Researching and Writing a Law Review Note or Seminar Paper: Research Tips

This guide points to library resources that can be used to assist with writing a law review note or a A-paper--including selecting a topic, conducting a preemption check, researching the topic, drafting the text and perfecting the footnotes.

Tips: Early On

Map out a tentative research plan. Doing so will give you direction and will likely spark more deliberate thinking about where to search. More suggestions on how to formulate a research plan may be found in the RA Resources guide.
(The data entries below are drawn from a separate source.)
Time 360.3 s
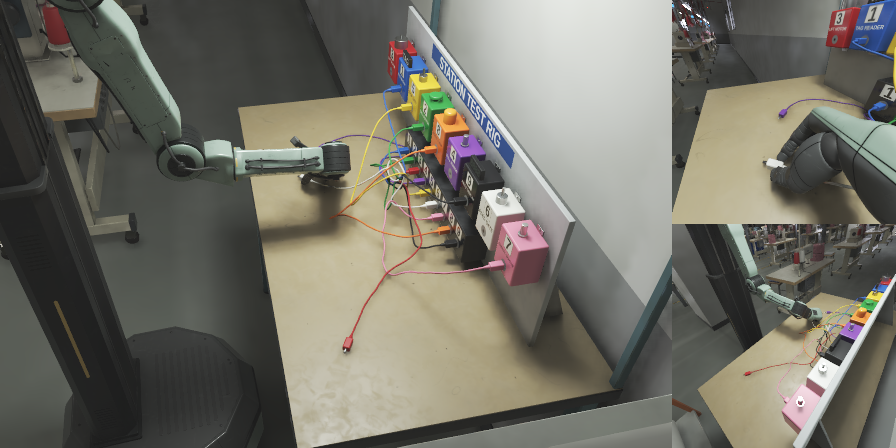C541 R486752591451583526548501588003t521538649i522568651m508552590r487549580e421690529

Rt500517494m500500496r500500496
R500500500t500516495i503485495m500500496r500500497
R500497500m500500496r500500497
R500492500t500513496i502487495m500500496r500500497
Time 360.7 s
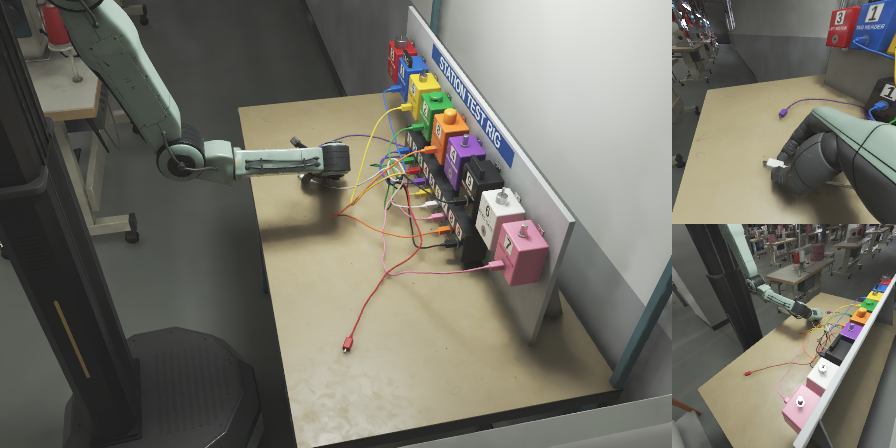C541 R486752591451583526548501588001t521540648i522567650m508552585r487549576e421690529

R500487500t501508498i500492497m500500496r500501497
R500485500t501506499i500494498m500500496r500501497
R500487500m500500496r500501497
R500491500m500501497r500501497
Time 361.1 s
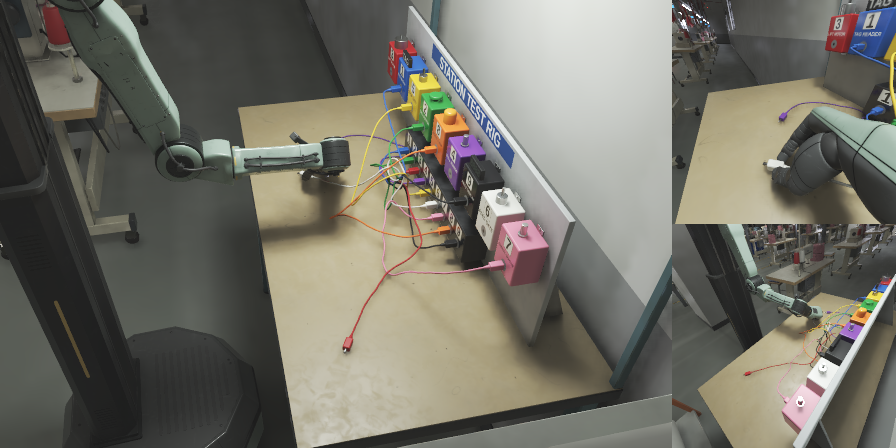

Use a research guide, those available on the NYU Library website and elsewhere online.  Subject-based research guides have already pulled together key material on their topics. Consulting them can efficiently point you to the best sources. Oftentimes there will not be a research guide on the specific topic of your paper but there may be a research guide on the larger topic within which your paper falls. Use Law Scout to find research guides by topic from around the Web. Guides can also be found through general internet searches.

Ask for assistance early and often at the Reference Desk in the Main Reading Room. Librarians can suggest a strategy if you don't know where to start; advise you on hard-to-locate and hard-to-cite sources; confirm that you have exhausted all possible Library and publicly available resources; give you a pass to certain local libraries (required for most academic libraries), among other things. Note: You usually will not have check-out privileges at libraries if you are given such a pass.
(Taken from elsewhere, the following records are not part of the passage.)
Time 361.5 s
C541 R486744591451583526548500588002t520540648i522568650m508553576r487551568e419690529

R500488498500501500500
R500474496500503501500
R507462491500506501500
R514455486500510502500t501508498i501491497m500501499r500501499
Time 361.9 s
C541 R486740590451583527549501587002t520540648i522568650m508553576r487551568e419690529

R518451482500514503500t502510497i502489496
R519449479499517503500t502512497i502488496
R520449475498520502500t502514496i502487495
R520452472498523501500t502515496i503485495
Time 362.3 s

Investigate content on more databases than just Westlaw, Lexis, and Bloomberg. While these are each deep and well-functioning legal databases, it goes without saying that many topics will need material from and citations to materials not available on those databases including monographs, articles, data, interdisciplinary articles, historical sources, and so on. Also, simply stepping out of the Westlaw, Lexis and Bloomberg Law box may spark crucial new ideas and directions.

 

 

 

Tips: As You Progress

Sign up for current awareness services related to your topic. Current awareness services come in many forms--legal newsletters, new publication alerts, search alerts and so on. Alerts can potentially have a big long term payoff for the minimal work of setting up an alert initially. They can give you new ideas and keep you informed of developments as you write your paper. Understanding current developments in the area can also deepen your understanding of the subject area and enrich your insights for your paper.
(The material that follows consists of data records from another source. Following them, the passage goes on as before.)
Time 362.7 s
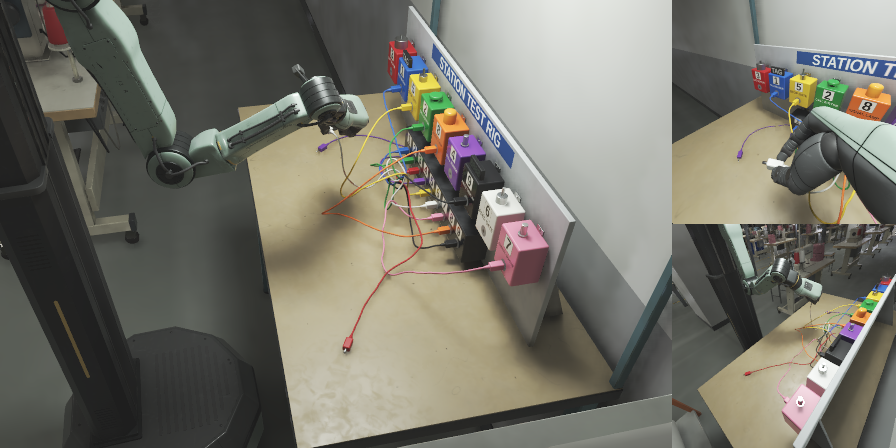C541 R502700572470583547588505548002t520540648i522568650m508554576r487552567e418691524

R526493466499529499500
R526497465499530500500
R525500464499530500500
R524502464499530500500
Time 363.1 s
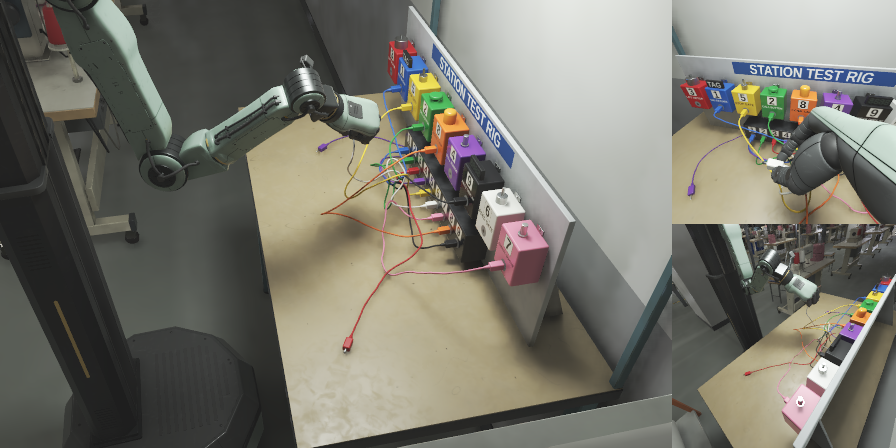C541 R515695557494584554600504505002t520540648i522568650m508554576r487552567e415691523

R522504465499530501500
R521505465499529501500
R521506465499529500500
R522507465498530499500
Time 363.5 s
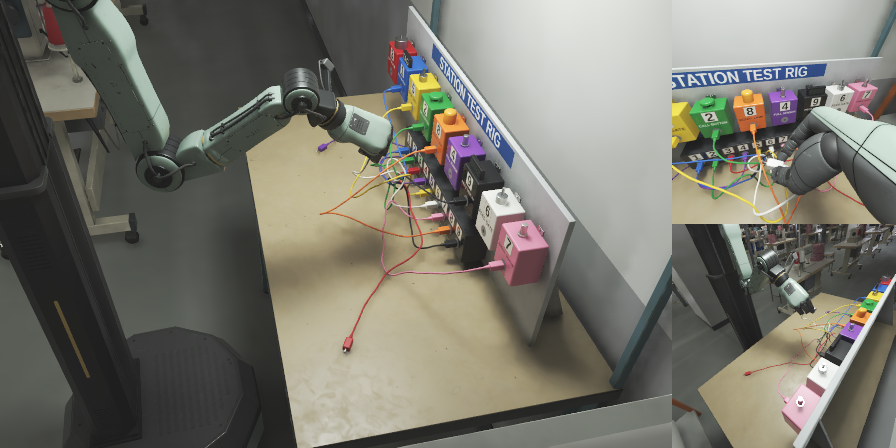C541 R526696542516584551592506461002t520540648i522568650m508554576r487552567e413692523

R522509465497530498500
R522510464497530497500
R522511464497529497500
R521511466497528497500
Keep notes of where you’ve looked & search strings you used. Do this during preemption checks and during the main research stage. This will help you avoid having to duplicate your work unnecessarily. Further, when you are first starting a project, it is easy to not recognize the relevance of something you found that may be helpful upon later realization, given that one might not completely appreciate all the intricacies of the subject matter at that stage. Thus, if you don't maintain notes on your research trajectory, you may have difficulty retracing your steps where needed.

Try the Internet Archive to try to locate content that is no longer online.

Update your research. For primary materials, the major legal databases will contain tools to check for currency and validity. These include Westlaw's KeyCite and Lexis's Shepardize. For secondary materials, setting up alerts from current awareness sources on your topic may be helpful.

When are you finished your research? It is often said that when your searches keep yielding the same results you are finished. Another way to think about it: Are you getting so many repeat results that you believe that the chance that there is significant material out there that you haven't found is pretty small? Have you located the full range of primary authorities and authoritative secondary sources for your topic? Also, time permitting you might also continue to search during the writing stage. As your understanding of a topic develops so will your ability to find relevant material. You will gain a better sense of where to search and how to select keywords.